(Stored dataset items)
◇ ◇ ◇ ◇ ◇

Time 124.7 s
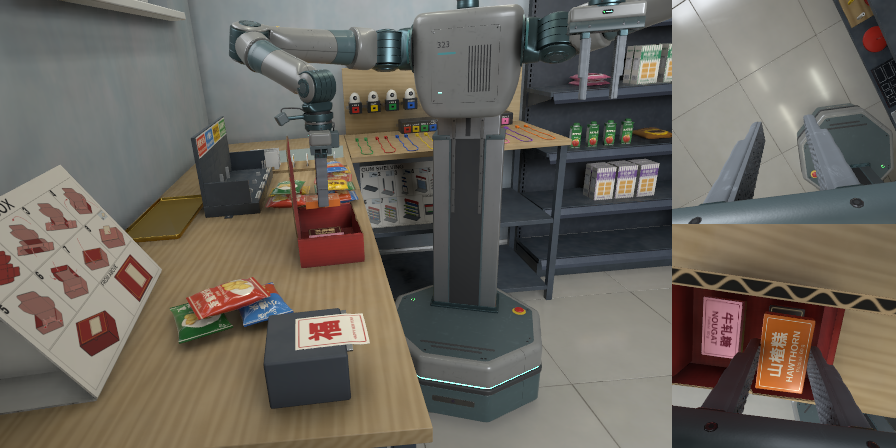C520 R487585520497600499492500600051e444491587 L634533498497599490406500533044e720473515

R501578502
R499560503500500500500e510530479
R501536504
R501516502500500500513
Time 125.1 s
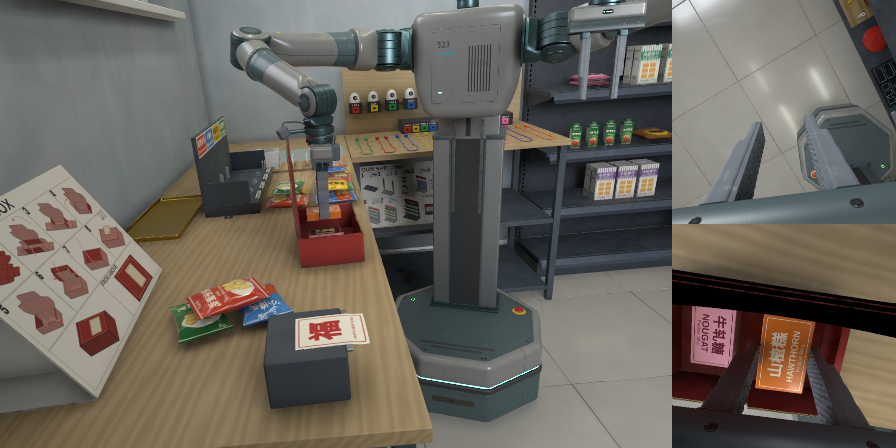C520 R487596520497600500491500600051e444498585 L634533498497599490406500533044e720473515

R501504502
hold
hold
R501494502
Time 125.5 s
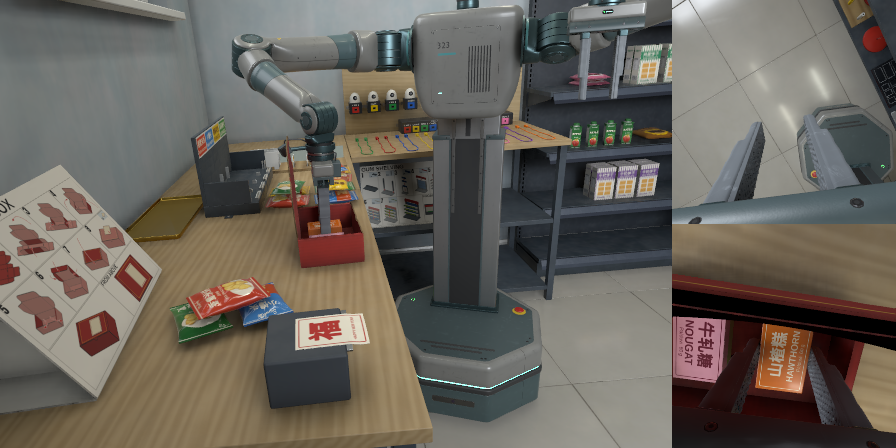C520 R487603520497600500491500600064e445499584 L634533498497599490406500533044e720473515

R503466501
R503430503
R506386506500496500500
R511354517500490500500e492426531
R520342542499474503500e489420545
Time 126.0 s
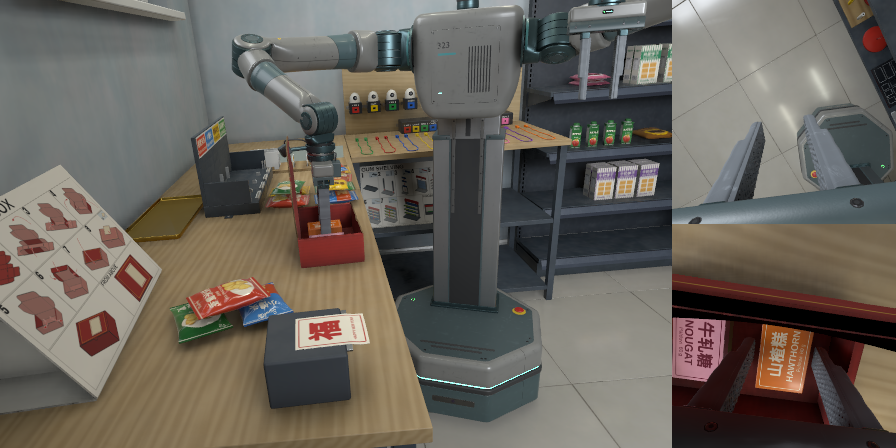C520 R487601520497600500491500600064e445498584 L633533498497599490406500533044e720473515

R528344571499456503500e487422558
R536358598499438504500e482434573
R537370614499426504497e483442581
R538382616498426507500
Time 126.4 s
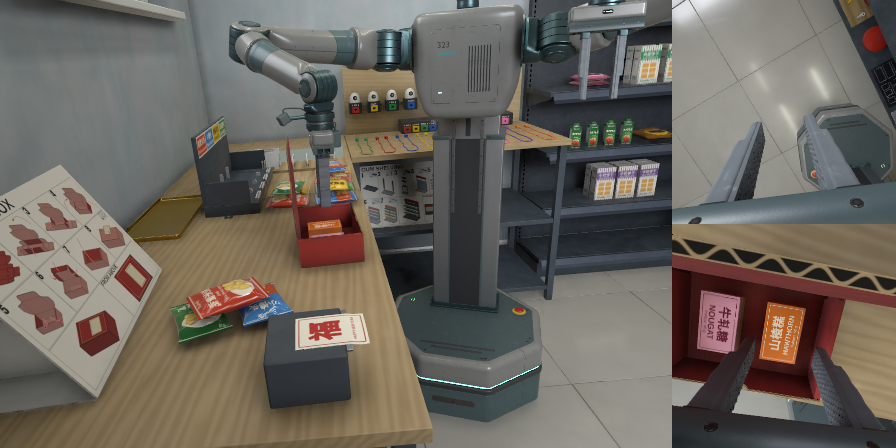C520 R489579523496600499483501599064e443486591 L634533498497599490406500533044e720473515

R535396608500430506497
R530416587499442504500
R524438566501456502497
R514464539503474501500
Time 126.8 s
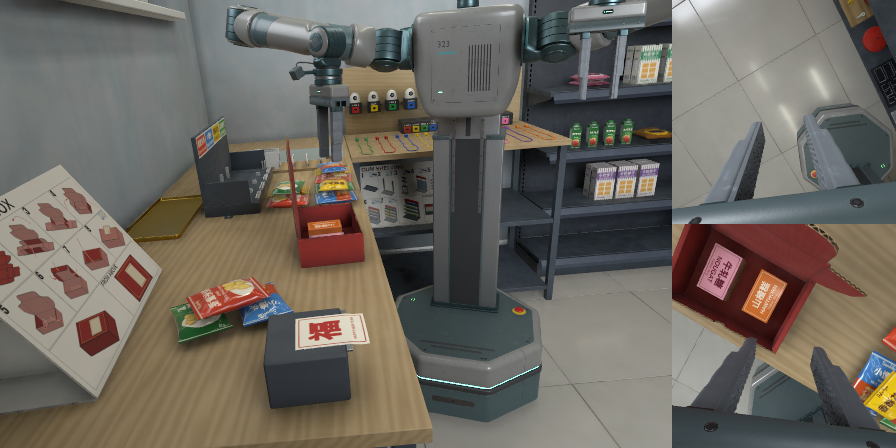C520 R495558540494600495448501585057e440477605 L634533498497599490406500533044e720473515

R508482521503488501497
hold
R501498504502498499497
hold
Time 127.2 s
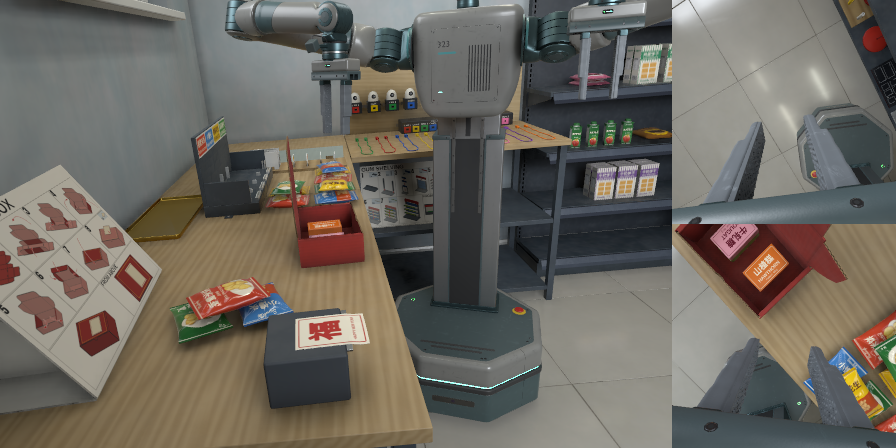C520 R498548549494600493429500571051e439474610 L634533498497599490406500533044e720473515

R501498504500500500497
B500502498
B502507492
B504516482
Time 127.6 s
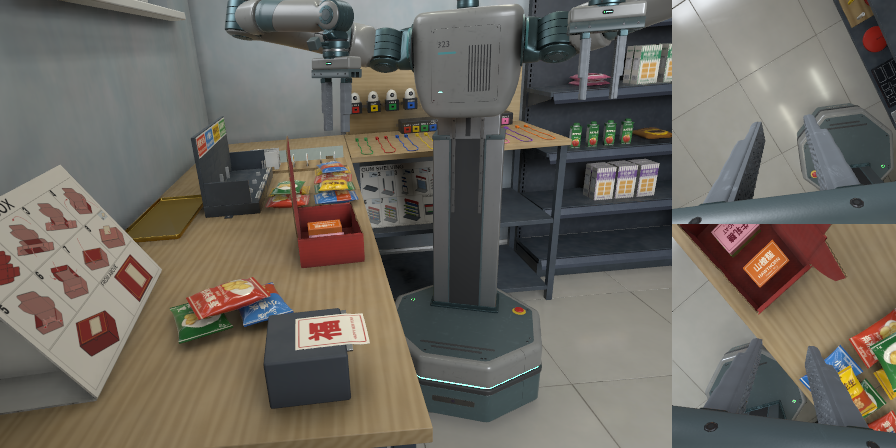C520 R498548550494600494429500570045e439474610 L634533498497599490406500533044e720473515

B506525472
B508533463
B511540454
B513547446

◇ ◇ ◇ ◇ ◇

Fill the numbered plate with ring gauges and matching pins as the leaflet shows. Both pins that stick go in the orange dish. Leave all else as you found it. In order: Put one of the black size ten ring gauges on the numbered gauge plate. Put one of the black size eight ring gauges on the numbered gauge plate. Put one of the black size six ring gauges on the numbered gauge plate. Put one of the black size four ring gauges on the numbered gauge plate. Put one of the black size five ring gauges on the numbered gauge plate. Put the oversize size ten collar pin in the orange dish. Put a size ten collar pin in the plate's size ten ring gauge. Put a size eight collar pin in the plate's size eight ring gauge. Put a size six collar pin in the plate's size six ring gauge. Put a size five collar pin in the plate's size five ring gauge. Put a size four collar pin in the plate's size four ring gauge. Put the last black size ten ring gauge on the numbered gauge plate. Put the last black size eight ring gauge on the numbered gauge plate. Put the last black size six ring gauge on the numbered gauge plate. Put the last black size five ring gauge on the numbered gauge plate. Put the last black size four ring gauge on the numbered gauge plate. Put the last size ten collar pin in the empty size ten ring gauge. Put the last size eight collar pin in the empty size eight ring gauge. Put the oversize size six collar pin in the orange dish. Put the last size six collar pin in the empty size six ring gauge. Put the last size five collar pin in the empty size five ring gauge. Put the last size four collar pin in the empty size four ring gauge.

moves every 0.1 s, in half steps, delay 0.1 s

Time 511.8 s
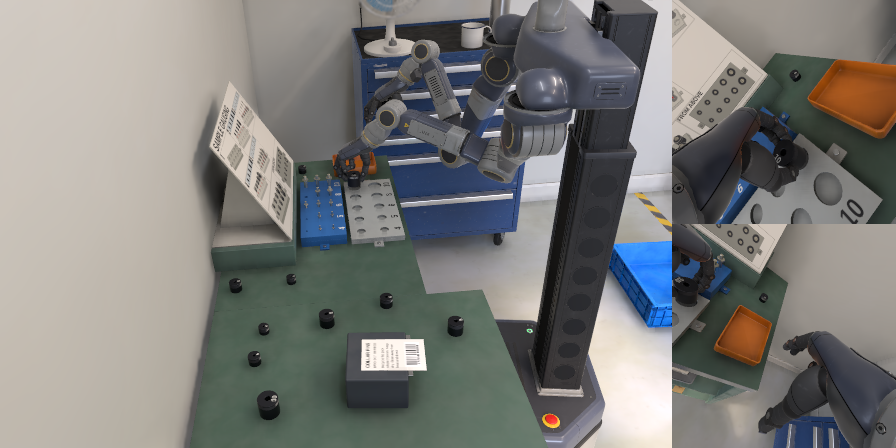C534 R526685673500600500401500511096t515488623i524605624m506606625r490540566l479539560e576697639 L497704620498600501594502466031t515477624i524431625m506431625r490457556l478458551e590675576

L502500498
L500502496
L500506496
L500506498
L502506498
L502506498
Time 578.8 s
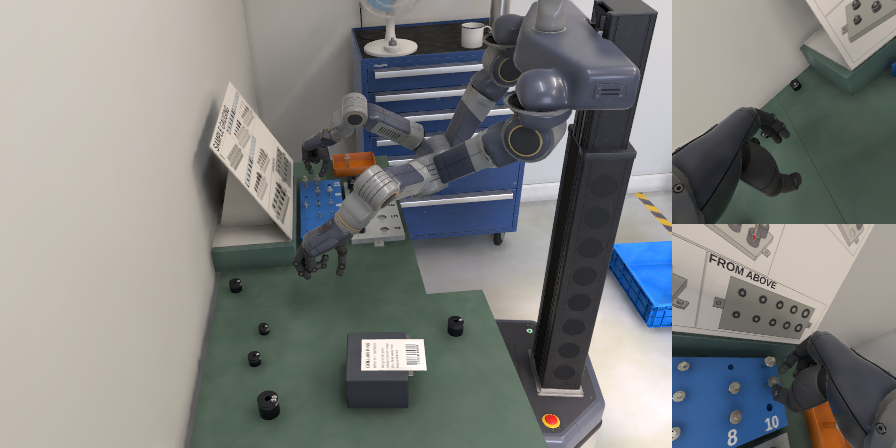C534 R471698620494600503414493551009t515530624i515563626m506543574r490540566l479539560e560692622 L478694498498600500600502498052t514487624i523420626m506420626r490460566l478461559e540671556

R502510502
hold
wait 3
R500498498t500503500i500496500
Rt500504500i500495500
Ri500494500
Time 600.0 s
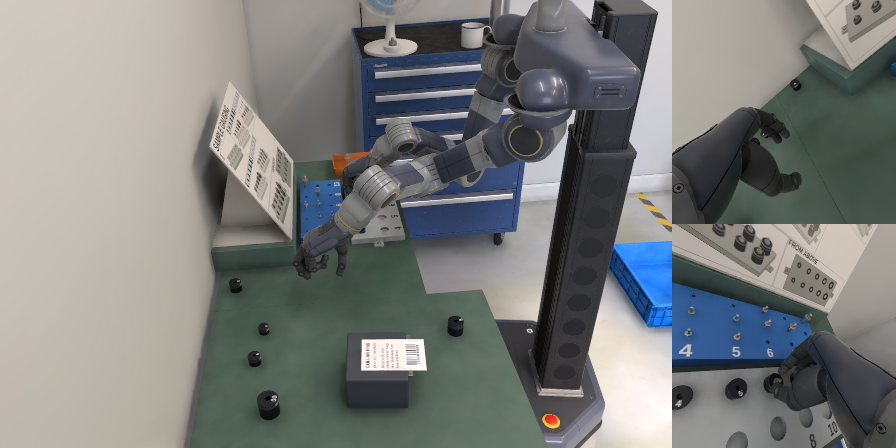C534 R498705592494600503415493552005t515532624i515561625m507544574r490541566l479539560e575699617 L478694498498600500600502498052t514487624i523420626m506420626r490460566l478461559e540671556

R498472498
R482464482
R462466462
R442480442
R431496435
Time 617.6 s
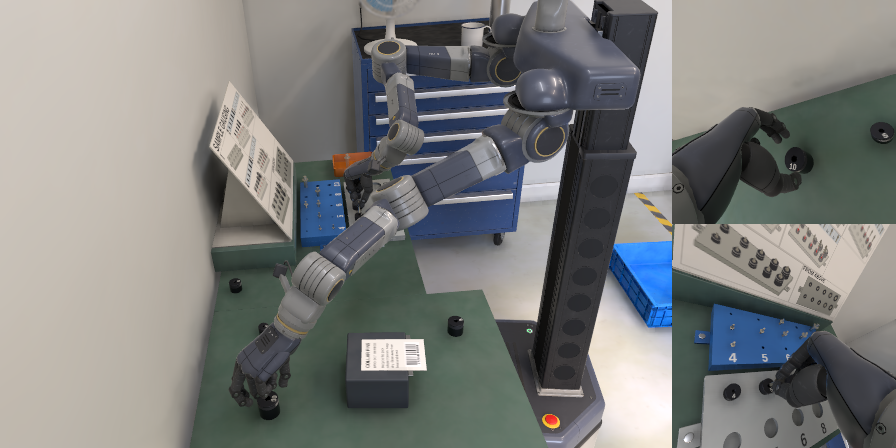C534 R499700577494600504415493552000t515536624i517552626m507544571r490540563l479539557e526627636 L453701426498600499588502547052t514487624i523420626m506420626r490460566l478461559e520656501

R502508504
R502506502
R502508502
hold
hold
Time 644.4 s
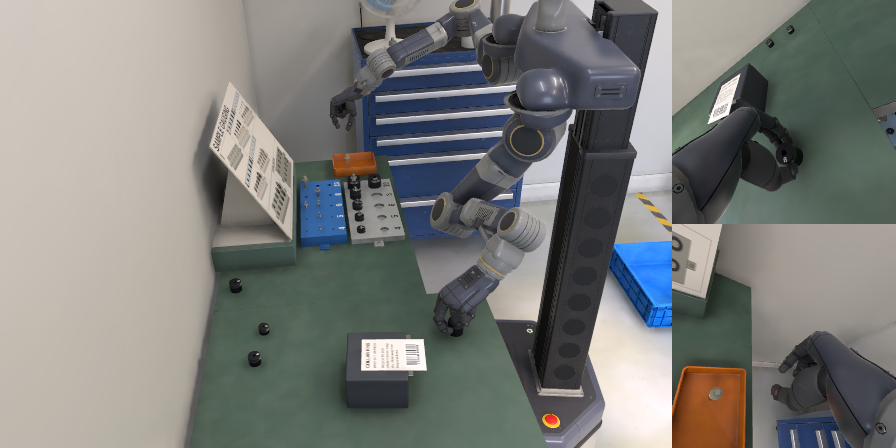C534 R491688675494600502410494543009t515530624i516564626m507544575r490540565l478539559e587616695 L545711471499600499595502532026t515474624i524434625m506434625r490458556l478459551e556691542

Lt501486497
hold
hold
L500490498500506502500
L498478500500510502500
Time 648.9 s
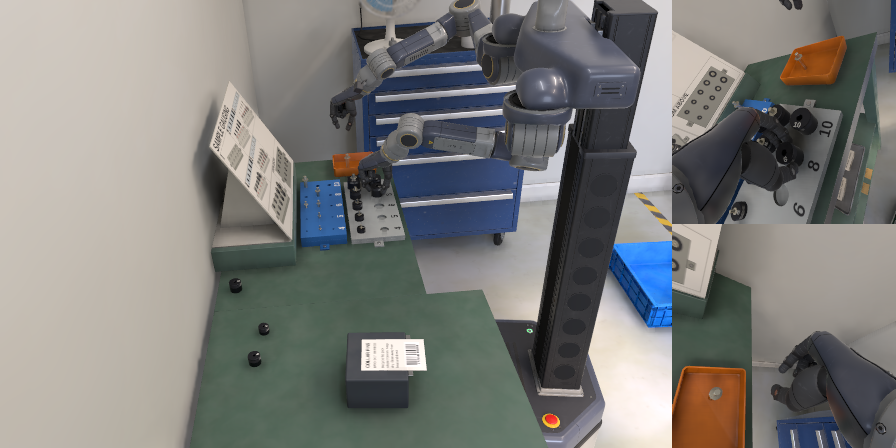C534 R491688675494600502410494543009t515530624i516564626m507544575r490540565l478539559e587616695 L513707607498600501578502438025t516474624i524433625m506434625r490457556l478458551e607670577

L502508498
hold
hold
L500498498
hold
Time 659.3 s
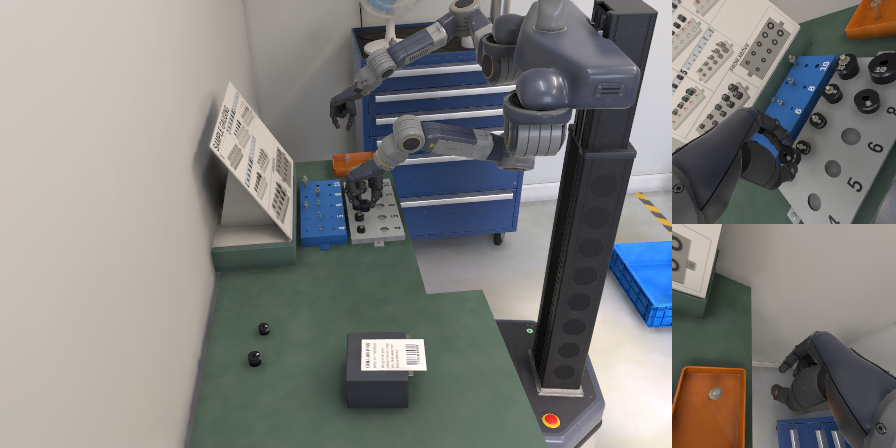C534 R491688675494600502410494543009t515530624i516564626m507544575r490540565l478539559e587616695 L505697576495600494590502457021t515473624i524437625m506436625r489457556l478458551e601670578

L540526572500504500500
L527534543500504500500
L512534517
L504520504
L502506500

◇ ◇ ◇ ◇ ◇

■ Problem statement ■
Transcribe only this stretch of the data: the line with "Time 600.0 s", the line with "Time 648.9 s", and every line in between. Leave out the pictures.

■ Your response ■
Time 600.0 s
C534 R498705592494600503415493552005t515532624i515561625m507544574r490541566l479539560e575699617 L478694498498600500600502498052t514487624i523420626m506420626r490460566l478461559e540671556

R498472498
R482464482
R462466462
R442480442
R431496435
Time 617.6 s
C534 R499700577494600504415493552000t515536624i517552626m507544571r490540563l479539557e526627636 L453701426498600499588502547052t514487624i523420626m506420626r490460566l478461559e520656501

R502508504
R502506502
R502508502
hold
hold
Time 644.4 s
C534 R491688675494600502410494543009t515530624i516564626m507544575r490540565l478539559e587616695 L545711471499600499595502532026t515474624i524434625m506434625r490458556l478459551e556691542

Lt501486497
hold
hold
L500490498500506502500
L498478500500510502500
Time 648.9 s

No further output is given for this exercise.